Lost and abandoned fishing gear which is deadly to marine life makes up the majority of large plastic pollution in the oceans, according to a report by Greenpeace.

More than 640,000 tonnes of nets, lines, pots and traps used in commercial fishing are dumped and discarded in the sea every year, the same weight as 55,000 double-decker buses.

The report, which draws on the most up-to-date research on “ghost gear” polluting the oceans, calls for international action to stop the plastic pollution, which is deadly for marine wildlife.

About 300 sea turtles were found dead as a result of entanglement in ghost gear off the coast of Oaxaca, Mexico, last year. And in October, a pregnant whale was found entangled in ghost gear off the Orkney coast. The fishing gear was jammed in the animal’s baleen, the filter-feeder system inside its mouth, and scientists said the net would have hugely impaired the minke whale’s feeding and movement.

Louisa Casson, an oceans campaigner at Greenpeace UK, said: “Ghost gear is a major source of ocean plastic pollution and it affects marine life in the UK as much as anywhere else.
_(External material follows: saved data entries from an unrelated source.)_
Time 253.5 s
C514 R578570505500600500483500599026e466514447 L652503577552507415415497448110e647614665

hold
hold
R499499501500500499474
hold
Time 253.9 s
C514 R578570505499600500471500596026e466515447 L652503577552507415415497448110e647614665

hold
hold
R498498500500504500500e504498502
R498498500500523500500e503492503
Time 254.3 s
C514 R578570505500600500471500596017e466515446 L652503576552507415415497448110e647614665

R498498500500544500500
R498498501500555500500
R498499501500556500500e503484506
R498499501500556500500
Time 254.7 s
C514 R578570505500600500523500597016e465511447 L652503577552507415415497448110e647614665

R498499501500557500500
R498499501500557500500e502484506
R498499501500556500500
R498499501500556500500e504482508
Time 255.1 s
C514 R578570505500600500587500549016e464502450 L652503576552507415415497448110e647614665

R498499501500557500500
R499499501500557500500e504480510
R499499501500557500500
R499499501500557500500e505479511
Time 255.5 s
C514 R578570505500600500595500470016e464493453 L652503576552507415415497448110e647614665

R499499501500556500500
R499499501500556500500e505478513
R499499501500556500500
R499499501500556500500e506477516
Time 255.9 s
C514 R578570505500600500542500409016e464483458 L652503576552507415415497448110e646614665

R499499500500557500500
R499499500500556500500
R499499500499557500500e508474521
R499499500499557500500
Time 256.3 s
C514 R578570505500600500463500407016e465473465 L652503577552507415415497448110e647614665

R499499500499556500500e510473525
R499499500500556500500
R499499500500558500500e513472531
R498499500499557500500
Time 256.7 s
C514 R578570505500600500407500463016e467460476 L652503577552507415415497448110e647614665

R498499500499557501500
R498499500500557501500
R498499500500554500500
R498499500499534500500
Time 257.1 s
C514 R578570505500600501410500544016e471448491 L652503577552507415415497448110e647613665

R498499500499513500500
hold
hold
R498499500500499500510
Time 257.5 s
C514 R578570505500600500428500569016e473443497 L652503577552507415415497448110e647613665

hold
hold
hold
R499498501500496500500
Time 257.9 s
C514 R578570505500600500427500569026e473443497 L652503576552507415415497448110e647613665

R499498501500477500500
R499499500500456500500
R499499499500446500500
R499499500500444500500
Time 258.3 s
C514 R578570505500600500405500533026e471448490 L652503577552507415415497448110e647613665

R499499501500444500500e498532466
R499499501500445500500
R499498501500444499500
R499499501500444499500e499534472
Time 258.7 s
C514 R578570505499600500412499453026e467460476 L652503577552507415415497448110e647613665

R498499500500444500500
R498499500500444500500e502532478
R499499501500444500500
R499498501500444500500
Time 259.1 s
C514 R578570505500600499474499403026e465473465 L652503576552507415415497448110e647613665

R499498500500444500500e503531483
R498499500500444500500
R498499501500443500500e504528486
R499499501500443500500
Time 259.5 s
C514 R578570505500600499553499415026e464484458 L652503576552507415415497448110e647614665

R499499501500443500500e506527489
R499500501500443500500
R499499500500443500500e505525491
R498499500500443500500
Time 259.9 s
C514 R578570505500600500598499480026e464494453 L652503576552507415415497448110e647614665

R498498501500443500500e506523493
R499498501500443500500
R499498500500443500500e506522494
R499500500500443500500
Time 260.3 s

“The UK’s waters do not exist in a vacuum as oceans have no borders. The world’s governments must take action to protect our global oceans, and hold the under-regulated fishing industry to account for its dangerous waste. This should start with a strong global ocean treaty being agreed at the United Nations next year.”

The report said abandoned fishing gear was particularly deadly. “Nets and lines can pose a threat to wildlife for years or decades, ensnaring everything from small fish and crustaceans to endangered turtles, seabirds and even whales,” it said.

“Spreading throughout the ocean on tides and currents, lost and discarded fishing gear is now drifting to Arctic coastlines, washing up on remote Pacific islands, entangled on coral reefs and littering the deep seafloor.”

Ghost gear is estimated to make up 10% of ocean plastic pollution but forms the majority of large plastic littering the waters. One study found that as much as 70% (by weight) of macroplastics (in excess of 20cm) found floating on the surface of the ocean was fishing related.

A recent study of the “great Pacific garbage patch”, an area of plastic accumulation in the north Pacific, estimated that it contained 42,000 tonnes of megaplastics, of which 86% was fishing nets.

Another expedition to the south Pacific found an estimated 18 tonnes of plastic debris on a 2.5km stretch of beach on the uninhabited Henderson Island and it was reportedly accumulating at a rate of several thousand pieces per day. In a collection of 6 tonnes of garbage, an estimated 60% originated from industrial fisheries.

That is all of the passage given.